Purpose: Enterovirus 71, a pathogen that causes hand-foot and mouth disease (HFMD) is currently regarded as an increasing neurotropic virus in Asia and can cause severe complications in pediatric patients with blister-like sores or rashes on the hand, feet, and mouth. Notwithstanding the significant burden of the disease, no authorized vaccine is available. Previously identified attenuated and inactivated vaccines are worthless over time owing to changes in the viral genome.
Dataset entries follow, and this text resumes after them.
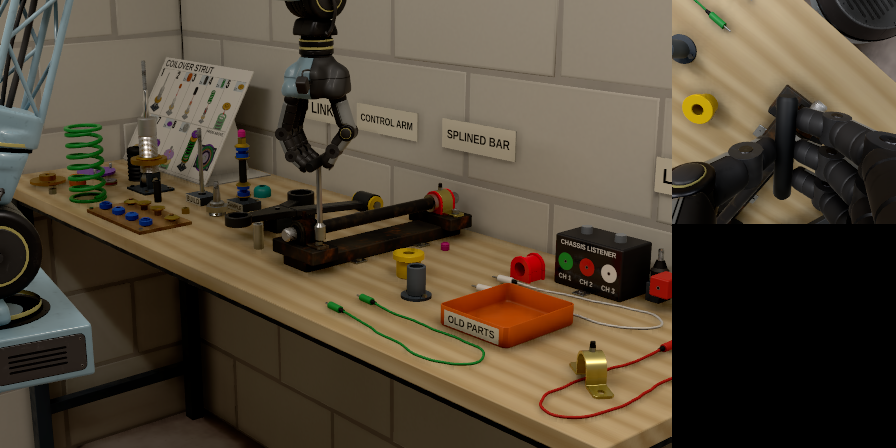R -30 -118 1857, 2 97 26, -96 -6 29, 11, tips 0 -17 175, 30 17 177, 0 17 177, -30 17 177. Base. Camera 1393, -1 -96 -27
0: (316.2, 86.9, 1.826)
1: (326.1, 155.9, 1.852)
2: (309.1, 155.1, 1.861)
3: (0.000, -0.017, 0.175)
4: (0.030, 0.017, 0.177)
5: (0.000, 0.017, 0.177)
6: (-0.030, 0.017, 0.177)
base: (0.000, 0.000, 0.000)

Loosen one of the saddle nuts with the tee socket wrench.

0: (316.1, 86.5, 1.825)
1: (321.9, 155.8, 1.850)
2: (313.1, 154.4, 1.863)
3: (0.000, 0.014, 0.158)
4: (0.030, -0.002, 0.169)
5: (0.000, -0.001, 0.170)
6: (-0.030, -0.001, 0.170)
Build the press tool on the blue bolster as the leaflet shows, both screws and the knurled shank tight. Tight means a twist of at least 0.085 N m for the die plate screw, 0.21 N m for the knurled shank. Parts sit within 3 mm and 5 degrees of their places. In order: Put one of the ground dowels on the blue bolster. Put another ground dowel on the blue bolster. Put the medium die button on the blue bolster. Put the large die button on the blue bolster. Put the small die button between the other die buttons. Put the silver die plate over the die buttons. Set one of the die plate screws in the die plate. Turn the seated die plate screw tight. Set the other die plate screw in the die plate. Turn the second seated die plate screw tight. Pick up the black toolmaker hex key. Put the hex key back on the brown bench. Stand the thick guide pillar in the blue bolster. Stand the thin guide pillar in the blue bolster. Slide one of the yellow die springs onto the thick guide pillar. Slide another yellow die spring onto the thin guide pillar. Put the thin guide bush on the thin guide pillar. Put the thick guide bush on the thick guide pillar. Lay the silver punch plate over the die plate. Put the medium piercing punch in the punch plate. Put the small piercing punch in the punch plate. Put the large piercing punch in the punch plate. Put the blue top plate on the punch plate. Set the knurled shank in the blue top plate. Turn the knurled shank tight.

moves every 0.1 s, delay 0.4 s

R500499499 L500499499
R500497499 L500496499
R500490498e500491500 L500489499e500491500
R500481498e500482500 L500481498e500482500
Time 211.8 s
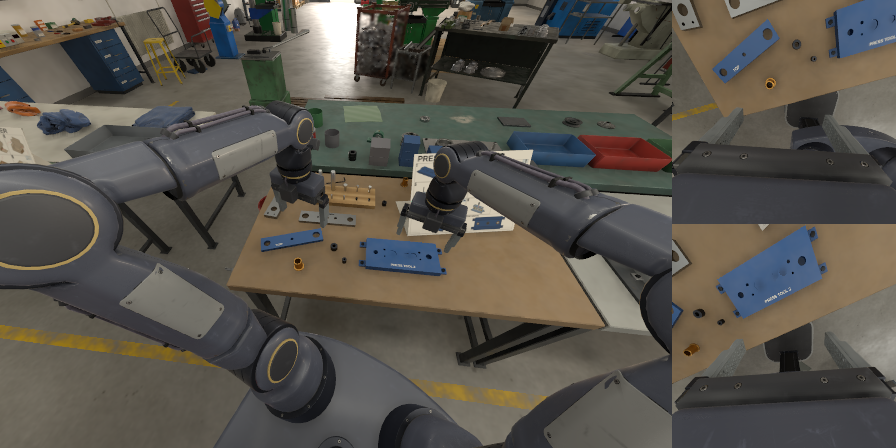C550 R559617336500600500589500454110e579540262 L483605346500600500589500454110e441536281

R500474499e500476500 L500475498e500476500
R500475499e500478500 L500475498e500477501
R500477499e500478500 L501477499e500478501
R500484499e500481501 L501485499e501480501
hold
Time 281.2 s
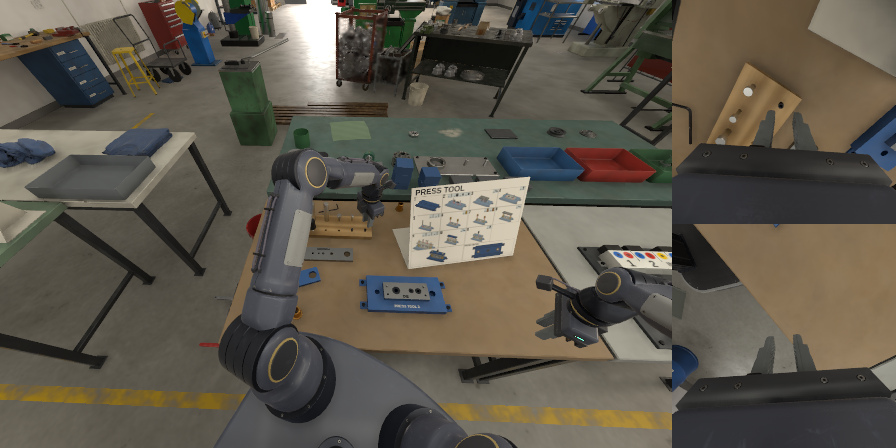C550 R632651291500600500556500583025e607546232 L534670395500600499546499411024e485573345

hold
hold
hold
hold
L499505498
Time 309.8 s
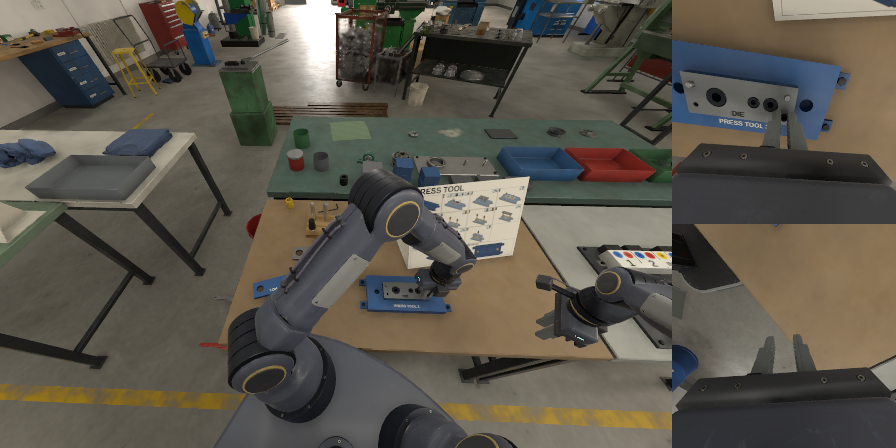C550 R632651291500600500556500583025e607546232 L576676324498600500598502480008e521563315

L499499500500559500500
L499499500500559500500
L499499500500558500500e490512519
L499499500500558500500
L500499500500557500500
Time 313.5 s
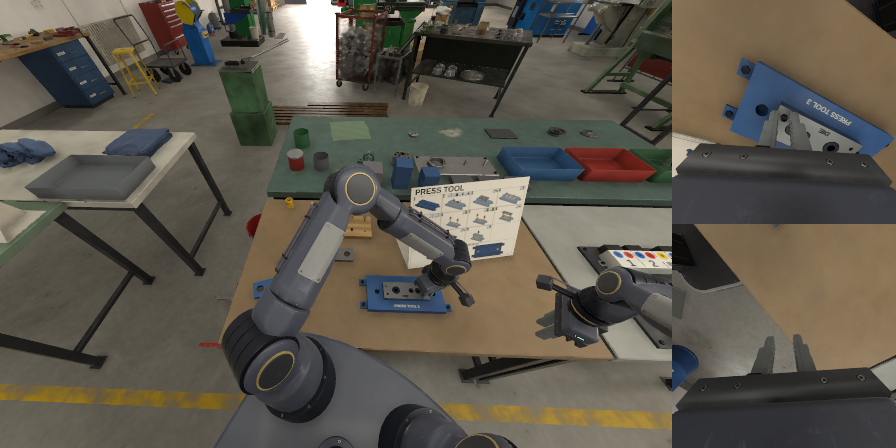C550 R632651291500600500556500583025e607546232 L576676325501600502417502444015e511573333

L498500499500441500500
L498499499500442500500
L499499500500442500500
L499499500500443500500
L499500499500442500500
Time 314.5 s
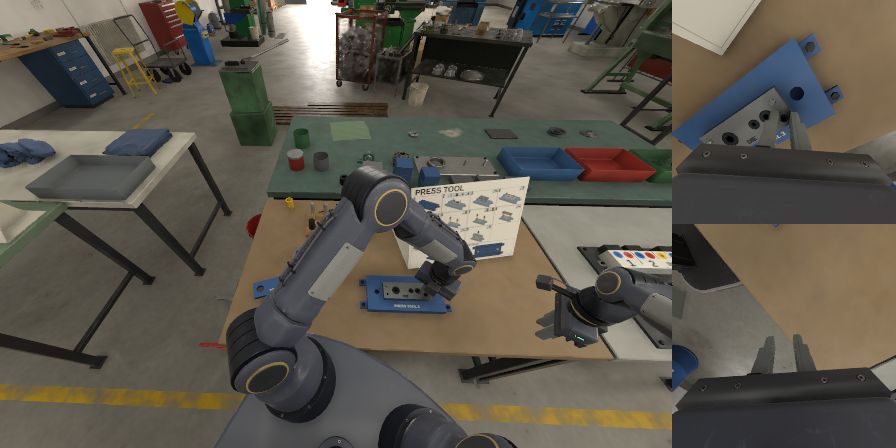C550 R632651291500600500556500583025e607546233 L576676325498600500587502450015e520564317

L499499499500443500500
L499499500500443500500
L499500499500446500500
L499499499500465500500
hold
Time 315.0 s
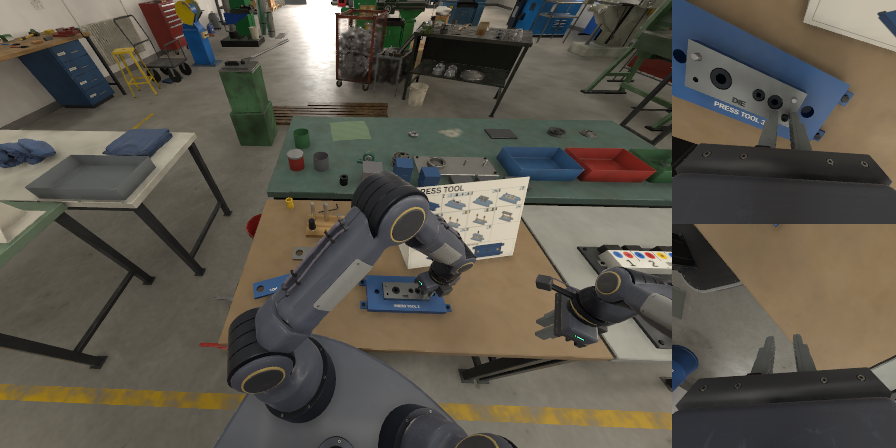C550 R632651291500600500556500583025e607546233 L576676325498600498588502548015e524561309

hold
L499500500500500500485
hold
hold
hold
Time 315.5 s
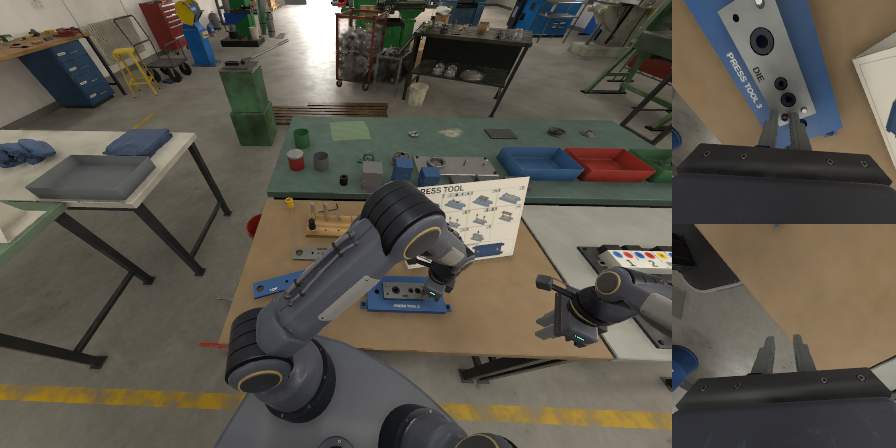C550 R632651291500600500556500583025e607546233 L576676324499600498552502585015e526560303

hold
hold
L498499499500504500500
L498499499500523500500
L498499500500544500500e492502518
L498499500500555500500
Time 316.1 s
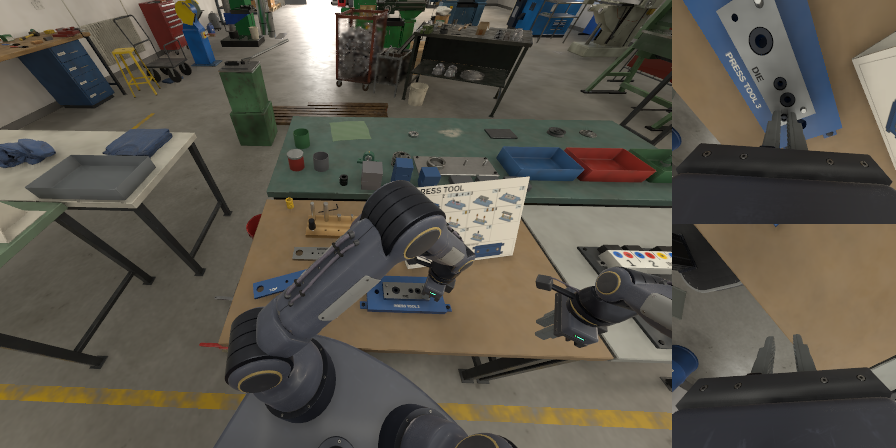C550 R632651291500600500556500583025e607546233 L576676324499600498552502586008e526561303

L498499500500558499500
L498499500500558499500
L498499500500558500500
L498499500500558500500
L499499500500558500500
Materials and Methods: A novel vaccine construct using B-cell derived T-cell epitopes from the virulent polyprotein found the induction of possible immune response. In order to boost the immune system, a beta-defensin 1 preproprotein adjuvant with EAAAK linker was added at the N-terminal end of the vaccine sequence. Results: The immunogenicity of the designed, refined, and verified prospective three-dimensional-structure of the multi-epitope vaccine was found to be quite high, exhibiting non-allergenic and antigenic properties. The vaccine candidates bound to toll-like receptor 3 in a molecular docking analysis, and the efficacy of the potential vaccine to generate a strong immune response was assessed through in silico immunological simulation. Conclusion: Computational analysis has shown that the proposed multi-epitope vaccine is possibly safe for use in humans and can elicit an immune response.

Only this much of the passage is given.